In Foster v. Adams & Assocs., Inc., No. 3:18-cv-02723-JSC (N.D. Cal. Sept. 26, 2021), a class of current and former employees agreed to pay $3 million to settle allegations that trustees and board members of Adams & Associates, a Job Corps contractor, participated in prohibited transactions, failed to make required disclosures, and improperly agreed to indemnification. The trustee (now deceased) had pled guilty to embezzling funds from other ESOP companies. Plaintiffs said the board of director defendants failed to tell the trustee that when the company became a 100% ESOP, it would lose its DOL set-aside status, and failed to disclose falling student revenue, all of which led to the ESOP overpaying for the shares.


Corey Rosen

Seventh Circuit Upholds Ruling That Arbitration in ESOP Case Inapplicable

In Smith v. Greatbanc Trust, No. 20 C 2350 (7th Cir., Sept. Sept. 10, 2021), the Seventh Circuit upheld a lower court ruling that an arbitration clause in a plan document could not be used to prevent a former participant from pursuing a claim that the ESOP had overpaid for shares in a valuation case involving Triad Manufacturing. Defendants argued that an arbitration clause had been added to the plan after the employee terminated but before the employee received a distribution. The employee contended he had not seen or consented to the clause and could not forfeit his right to sue the plan on behalf of other participants in the plan.

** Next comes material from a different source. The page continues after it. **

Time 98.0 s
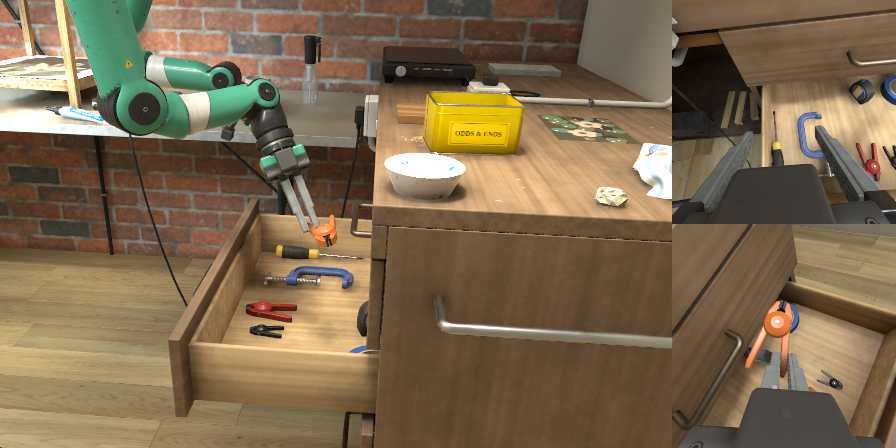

The Seventh Circuit agreed, noting that ERISA provides that participants can seek relief individually and as a class. The language of the decision provided some guidance on how an arbitration agreement could be made acceptable.


Corey Rosen

Appeals Court Says Chubb Ltd. Not Liable for Insurance Payments to ESOP Trustee

In Martin Resource Management Corp. v. Federal Insurance Co. (5th Cir., Aug. 6, 2021), the Fifth Circuit ruled that Chubb Ltd. did not have to cover Martin Resource Management for its reimbursement to Wilmington Trust, its ESOP trustee, for payments it made in an ESOP valuation case settled in 2020. Martin filed suit when the insurance company said it was not liable under the terms of its policy to cover the ESOP trustee because “the demands, as they appear from Wilmington, are facially insufficient to trigger the insuring clause, which requires the assertion of a ‘Fiduciary Claim … made against (Martin) … for a Wrongful Act committed … by (Martin).’” Martin was not named as a fiduciary in the complaints and there were no allegations made against Martin, only Wilmington, so Martin had no recourse against the insurer.